Tom Lake by Ann Patchett. Tom Lake is a novel set during the Covid pandemic about a family, a long-time married couple and their three adult daughters, sheltering together on their cherry orchard in upstate Michigan during harvest season, but to call it a "pandemic novel" is reductive as it is so much more—with nuanced nods to Thornton Wilder and Chekhov, about the passing down of stories and performance, about marriage and aging, about the necessity of gazing into the past in order to move into the future. The movement of the novel is carried forward by mother Lara's remembrances of tender first love and her time performing as Emily Webb in Our Town at a small but mighty theater as a young woman. As Emily says in her Our Town soliloquy, "But, just for a moment now we’re all together. Mama, just for a moment we’re happy. Let’s look at one another." Bound together by the pandemic, by love and shared history, Patchett's characters look at one another and linger in life's present moment, finding meaning and companionship in all its turmoil and quiet glory.

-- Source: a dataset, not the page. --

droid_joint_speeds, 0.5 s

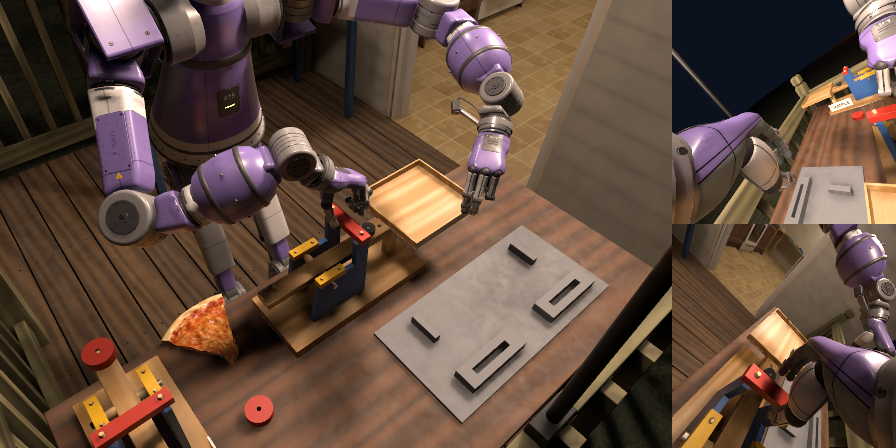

Wellness by Nathan Hill. If the Great American Novel is one that uses character study to examine the spirit, inequalities, and complexities of a segment of America, then Nathan Hill's Wellness would be a worthy contemporary novel added to that canon. Wellness kicks off with the burgeoning love of Jack and Elizabeth, young 20-somethings living in Chicago in the early 90's, and carries us through stages of their marriage, parenthood, and familial histories. Hill nails down a time and place and people with such writerly exactitude, his eye for character nuance, and societal norms a thing of greatness.